I think SM's should provide some way to say 'nope, that stuff is dead'
and allows forcefully VBD/PBD unplug operations.
That require conception of 'compromised host'. That host is normally do
not accept new VMs, every VM going to reboot is actually shutdowned (see
below) and started on next available non-compromised host. Only two
operations is allowed for VM (except casual memory-set/rename and so on):
1) Shutdown/reboot (which actually restart VM on different host)
2) Urgent migration.
Both of them do have different behavior compare to normal operations:
they did not _DESTROY_ domain (unplug tapdisk and so on). They trying
destroy domain and put it to 'pause' state if this is not possible (f.e.
hanged tapdisk does not free shared memory or my any other way prevents
that VM real disappearance). Those 'paused' domains changes they UUID's
to 'deadbeaf' (like xapi now marks unkillable stray domains during
startup). Main idea: we allow VM migration even if killing of original
domain is failed. We migrate domain and putting it to endlessly paused
state with '-d-'ying flag. Same for shutdown/reboot. We reports VM is
'off' even if domain is not completely died. After all domains is
migrated/rebooted/shutdowned we can freely perform (even self-initiated)
urgent reboot.
One more notice: during that state xapi should be able to restart and
continue to operates (within compromised limits).
I have situation I got not 'dying' domain, butch of normal domains and
decide to restart xapi. Of cause xapi was not able to start (found
unkillable deadbeaf) and I was forced to reboot some good VMs due one bad.
Ok, now to second part.
3. Normally short operations performed too long. If that happens we
can't cancel them. F.e. because lvs is simply hangs at every call and we
can not to do anything with LVM. We allowing to mark task as 'forcefully
canceled' only if host is marked as degradated. In this case we allows
only 'liberating' calls (like reboot/shutdown/migrate) for VMs and
situation is solved. In other words we reject cancellation of those
operations in normal mode, but allows to simply 'forget' about them for
urgent evacuation/reboot.
4. Normally long operations we can't kill. If our kill to spare_dd or
other long-executed command is not success (f.e. we do sr-create of
LVMoISCSI, but dd to 1st 100Mb is hanged), we marks host as 'bad'. Here
we place long timeout (f.e. 30s - if program not reacts to kill -9 for
30s, it is hang is syscall) before doing this.

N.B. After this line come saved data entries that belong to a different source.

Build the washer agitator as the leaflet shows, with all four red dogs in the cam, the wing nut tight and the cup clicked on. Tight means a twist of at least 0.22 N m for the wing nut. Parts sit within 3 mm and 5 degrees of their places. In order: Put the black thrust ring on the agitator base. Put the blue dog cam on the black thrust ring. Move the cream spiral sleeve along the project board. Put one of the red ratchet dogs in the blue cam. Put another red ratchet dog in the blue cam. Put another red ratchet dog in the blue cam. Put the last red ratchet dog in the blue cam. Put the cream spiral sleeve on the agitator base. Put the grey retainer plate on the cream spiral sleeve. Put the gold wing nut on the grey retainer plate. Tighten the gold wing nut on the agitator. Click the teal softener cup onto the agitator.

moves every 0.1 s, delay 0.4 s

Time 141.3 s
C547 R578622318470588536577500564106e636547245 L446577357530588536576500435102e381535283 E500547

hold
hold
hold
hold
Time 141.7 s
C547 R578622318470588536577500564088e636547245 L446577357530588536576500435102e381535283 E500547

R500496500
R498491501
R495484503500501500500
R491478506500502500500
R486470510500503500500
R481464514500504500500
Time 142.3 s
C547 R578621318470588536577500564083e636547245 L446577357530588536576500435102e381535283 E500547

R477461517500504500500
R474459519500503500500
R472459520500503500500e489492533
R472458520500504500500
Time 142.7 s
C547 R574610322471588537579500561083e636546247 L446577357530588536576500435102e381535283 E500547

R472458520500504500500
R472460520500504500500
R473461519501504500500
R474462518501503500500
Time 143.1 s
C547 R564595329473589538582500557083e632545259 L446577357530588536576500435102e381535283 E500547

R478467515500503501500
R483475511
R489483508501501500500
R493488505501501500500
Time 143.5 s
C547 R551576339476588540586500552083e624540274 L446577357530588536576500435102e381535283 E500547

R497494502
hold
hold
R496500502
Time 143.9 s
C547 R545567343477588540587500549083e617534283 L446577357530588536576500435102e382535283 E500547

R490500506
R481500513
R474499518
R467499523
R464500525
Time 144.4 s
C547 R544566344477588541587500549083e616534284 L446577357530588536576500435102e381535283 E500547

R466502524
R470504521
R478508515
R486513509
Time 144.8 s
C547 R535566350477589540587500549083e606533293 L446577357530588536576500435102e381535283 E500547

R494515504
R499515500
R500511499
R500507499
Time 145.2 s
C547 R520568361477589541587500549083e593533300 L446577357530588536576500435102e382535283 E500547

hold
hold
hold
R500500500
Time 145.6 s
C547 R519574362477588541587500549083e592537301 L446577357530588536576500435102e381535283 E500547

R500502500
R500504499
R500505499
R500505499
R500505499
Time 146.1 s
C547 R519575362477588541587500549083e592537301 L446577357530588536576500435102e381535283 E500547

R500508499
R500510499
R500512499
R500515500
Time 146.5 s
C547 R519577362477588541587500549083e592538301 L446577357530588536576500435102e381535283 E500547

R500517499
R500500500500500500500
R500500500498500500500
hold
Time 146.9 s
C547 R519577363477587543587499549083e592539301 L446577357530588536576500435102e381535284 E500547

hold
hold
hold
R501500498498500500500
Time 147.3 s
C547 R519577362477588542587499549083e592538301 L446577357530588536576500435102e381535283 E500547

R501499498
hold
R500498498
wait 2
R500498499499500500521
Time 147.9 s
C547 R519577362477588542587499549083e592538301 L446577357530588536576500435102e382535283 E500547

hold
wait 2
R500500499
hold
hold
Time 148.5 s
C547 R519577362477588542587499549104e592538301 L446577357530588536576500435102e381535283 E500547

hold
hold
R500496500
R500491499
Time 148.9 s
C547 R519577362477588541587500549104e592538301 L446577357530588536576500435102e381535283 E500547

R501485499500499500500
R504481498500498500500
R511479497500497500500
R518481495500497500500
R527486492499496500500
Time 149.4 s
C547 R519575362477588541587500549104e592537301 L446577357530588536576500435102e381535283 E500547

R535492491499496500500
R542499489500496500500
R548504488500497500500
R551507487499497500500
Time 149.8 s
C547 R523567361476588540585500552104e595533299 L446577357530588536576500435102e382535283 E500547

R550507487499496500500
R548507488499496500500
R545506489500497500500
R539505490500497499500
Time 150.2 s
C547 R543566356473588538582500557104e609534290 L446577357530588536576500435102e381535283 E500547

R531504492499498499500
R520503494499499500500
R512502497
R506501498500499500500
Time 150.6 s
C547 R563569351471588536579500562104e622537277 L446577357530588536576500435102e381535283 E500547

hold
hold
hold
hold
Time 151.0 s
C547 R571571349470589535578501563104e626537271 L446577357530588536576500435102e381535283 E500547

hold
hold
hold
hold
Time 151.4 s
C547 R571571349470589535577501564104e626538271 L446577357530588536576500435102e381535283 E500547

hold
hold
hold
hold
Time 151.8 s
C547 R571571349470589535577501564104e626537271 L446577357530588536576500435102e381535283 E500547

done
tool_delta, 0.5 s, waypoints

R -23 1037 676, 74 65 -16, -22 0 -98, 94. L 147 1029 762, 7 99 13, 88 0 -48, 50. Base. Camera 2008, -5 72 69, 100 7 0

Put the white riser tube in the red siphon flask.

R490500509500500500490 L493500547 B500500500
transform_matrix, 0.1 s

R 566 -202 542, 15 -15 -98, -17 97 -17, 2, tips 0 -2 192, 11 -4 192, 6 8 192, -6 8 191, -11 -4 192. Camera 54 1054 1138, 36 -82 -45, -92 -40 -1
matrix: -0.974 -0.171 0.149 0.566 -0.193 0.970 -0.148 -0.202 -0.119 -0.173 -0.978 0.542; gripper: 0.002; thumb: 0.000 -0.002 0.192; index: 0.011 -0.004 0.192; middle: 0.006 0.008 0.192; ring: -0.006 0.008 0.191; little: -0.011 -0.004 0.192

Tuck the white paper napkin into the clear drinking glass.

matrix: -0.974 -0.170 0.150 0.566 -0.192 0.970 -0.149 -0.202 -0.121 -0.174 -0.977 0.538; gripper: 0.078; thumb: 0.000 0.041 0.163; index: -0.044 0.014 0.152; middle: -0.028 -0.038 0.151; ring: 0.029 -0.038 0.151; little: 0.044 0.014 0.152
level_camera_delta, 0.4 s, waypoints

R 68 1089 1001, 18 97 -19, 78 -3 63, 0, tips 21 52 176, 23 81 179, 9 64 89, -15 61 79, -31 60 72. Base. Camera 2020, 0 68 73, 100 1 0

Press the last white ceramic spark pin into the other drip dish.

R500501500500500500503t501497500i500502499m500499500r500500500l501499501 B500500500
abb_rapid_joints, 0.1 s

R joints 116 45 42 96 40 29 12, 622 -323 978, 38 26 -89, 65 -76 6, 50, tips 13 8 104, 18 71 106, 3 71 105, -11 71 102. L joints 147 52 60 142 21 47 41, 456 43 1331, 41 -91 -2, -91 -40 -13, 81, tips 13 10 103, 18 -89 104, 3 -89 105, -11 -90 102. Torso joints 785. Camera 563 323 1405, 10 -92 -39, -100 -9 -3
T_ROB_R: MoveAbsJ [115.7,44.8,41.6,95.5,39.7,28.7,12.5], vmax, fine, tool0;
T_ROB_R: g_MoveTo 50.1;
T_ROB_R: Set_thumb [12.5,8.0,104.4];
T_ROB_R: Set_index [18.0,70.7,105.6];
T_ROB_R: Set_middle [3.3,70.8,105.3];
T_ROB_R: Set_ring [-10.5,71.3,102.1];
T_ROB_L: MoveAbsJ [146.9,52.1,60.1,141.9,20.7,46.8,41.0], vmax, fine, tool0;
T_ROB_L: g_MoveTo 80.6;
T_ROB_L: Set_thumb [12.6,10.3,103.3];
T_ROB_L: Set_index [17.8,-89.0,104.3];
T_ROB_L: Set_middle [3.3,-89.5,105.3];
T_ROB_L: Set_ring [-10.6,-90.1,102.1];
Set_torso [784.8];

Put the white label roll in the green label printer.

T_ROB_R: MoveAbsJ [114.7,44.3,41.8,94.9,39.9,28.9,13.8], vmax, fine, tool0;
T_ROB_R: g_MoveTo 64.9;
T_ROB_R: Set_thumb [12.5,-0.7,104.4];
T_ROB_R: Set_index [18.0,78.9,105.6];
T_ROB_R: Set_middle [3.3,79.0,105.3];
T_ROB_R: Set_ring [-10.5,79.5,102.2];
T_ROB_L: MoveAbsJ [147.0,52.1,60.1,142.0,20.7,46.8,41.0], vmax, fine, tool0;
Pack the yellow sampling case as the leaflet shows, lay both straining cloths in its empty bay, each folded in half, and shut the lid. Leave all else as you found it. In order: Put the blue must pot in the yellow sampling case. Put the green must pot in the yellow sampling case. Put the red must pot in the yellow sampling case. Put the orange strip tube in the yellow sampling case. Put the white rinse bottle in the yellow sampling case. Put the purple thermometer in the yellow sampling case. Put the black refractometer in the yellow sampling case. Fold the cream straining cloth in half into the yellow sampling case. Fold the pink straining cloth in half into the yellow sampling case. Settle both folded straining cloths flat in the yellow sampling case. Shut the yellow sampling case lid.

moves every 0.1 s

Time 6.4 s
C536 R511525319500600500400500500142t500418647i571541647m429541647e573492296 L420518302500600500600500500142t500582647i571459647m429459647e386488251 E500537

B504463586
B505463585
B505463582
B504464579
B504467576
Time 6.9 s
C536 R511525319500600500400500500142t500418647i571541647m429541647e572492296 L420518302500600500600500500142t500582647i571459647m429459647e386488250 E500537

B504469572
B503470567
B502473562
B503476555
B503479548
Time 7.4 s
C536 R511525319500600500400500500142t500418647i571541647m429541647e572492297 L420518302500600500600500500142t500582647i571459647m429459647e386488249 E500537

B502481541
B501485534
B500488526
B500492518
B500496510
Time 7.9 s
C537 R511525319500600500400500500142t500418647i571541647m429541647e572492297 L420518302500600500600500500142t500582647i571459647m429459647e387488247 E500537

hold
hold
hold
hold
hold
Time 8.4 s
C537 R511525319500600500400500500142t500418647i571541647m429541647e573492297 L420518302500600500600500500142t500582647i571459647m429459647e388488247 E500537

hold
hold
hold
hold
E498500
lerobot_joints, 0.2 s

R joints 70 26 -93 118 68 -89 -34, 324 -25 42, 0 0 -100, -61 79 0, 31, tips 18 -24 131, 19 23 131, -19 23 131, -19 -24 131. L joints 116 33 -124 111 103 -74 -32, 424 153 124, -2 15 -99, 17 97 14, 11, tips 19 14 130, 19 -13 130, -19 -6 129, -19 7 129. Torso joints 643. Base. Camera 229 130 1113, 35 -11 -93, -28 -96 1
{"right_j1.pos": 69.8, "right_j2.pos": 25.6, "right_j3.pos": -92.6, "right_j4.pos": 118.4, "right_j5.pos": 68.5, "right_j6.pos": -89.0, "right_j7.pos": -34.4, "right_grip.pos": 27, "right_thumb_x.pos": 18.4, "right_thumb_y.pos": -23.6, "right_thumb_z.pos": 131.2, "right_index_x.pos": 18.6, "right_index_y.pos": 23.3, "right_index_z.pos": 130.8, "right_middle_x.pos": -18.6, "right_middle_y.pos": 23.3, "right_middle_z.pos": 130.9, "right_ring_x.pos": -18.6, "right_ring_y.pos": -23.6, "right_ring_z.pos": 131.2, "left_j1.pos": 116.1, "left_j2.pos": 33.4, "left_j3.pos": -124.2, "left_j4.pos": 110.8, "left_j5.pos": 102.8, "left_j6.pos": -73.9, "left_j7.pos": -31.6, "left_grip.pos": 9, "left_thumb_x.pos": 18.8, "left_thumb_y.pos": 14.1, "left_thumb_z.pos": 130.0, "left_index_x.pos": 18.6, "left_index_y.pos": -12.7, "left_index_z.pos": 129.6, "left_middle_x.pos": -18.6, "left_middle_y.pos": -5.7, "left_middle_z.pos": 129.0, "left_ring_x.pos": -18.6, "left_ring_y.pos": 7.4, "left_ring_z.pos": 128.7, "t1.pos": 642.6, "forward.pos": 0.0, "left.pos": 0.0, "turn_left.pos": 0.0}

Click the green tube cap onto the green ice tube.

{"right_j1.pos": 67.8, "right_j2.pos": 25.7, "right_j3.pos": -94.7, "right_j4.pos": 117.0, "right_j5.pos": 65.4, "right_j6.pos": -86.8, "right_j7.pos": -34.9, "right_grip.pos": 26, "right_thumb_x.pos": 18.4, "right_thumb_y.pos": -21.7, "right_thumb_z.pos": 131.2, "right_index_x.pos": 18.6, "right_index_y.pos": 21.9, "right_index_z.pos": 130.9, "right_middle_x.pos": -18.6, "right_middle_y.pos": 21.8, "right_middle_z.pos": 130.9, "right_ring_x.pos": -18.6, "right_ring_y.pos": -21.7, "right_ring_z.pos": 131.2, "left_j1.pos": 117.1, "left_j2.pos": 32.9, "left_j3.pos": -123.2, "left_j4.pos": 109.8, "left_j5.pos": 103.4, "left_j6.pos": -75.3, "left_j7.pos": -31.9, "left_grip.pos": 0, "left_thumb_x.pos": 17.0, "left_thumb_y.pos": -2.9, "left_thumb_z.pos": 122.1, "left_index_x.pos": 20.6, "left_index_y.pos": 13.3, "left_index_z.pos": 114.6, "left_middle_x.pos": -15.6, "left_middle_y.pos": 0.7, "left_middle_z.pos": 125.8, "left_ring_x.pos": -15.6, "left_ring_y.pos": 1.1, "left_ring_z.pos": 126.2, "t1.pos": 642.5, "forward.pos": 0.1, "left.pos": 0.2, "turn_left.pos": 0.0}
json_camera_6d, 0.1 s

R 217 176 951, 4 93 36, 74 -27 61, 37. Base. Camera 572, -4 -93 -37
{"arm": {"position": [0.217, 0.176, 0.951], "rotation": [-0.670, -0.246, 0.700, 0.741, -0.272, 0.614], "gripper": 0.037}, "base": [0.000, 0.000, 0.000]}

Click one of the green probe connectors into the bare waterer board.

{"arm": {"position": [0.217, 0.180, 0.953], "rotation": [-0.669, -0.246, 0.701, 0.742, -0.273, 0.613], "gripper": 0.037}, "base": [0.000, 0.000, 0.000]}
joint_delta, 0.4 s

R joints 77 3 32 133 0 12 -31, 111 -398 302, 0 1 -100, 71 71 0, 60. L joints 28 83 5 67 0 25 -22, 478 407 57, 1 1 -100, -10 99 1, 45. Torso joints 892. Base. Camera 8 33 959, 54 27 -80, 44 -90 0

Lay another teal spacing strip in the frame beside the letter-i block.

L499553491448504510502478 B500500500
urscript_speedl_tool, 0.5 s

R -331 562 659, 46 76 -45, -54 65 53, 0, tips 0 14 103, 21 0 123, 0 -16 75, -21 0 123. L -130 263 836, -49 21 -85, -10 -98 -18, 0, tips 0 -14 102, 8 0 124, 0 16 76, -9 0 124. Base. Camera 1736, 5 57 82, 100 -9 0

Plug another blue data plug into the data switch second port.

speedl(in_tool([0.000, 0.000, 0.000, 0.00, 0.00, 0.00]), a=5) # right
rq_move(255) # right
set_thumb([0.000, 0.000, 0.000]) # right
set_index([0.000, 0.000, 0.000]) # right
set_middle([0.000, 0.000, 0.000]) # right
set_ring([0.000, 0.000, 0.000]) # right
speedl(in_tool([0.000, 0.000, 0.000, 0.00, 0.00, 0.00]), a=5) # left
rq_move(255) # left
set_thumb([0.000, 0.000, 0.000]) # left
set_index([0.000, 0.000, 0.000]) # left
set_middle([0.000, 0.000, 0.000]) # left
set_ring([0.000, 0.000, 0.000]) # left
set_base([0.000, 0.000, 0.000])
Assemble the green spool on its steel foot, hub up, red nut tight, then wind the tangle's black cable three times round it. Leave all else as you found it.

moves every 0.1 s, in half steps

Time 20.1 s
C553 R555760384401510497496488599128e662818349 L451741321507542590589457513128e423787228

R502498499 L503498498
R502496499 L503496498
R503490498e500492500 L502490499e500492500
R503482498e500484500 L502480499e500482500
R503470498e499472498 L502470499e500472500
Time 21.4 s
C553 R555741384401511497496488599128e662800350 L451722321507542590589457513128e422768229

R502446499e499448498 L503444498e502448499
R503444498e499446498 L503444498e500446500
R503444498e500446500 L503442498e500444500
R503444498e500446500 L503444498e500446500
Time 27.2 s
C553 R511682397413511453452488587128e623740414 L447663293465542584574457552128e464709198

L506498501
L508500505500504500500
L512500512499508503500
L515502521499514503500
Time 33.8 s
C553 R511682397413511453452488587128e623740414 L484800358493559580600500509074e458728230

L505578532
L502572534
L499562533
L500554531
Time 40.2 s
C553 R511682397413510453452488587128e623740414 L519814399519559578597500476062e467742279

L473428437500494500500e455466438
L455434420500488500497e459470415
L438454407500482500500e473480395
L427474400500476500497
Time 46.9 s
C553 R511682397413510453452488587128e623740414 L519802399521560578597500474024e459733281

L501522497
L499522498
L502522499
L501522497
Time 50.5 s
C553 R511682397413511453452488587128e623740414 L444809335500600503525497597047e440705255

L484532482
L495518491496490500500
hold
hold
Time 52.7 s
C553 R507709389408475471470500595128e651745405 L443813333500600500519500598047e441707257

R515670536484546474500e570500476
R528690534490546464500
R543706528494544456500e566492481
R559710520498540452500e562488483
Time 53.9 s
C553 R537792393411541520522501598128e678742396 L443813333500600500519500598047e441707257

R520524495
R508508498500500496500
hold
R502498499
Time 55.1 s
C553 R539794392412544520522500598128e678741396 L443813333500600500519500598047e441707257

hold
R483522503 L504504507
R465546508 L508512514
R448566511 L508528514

... And I know that stuff is dirty and ugly. But all block devices can
behave as crap sometimes. F.e. not long ago in linux-raid was nasty bug,
which cause raid10 to go to deadlock. Means every IO is simply go in and
do not returns. Same bug is now in LVM (with large amount disks, not
report it still, because could not reliably reproduce).
And virtualization platform should be able to overcome all THAT.
On 10.07.2012 18:36, Dave Scott wrote:
Hopefully in the future the whole stack will support cancellation --
so the user can apply their own timeout values in their code instead
of us doing it one-size-fits-all. A lot of the domain-level stuff can
now be cancelled (which may cause the domain to crash if it happens at
a bad time.. but this does at least cause things to unwind usually).
Most of the storage interface is uncancellable, which is a big problem
since it involves off-box RPCs. We either need to fix that directly or
offer users the big red button labeled "driver domain restart" which
will unstick things One bad thing about not supporting cancellation is
that it encourages people to close connections and walk away, unaware
that a large amount of resources (and locks) are still being consumed
server-side. One good thing to do would be to send heartbeats to any
running CLIs and auto-cancel when the connection is broken unless some
"--async" option is given which would return immediately with a Task.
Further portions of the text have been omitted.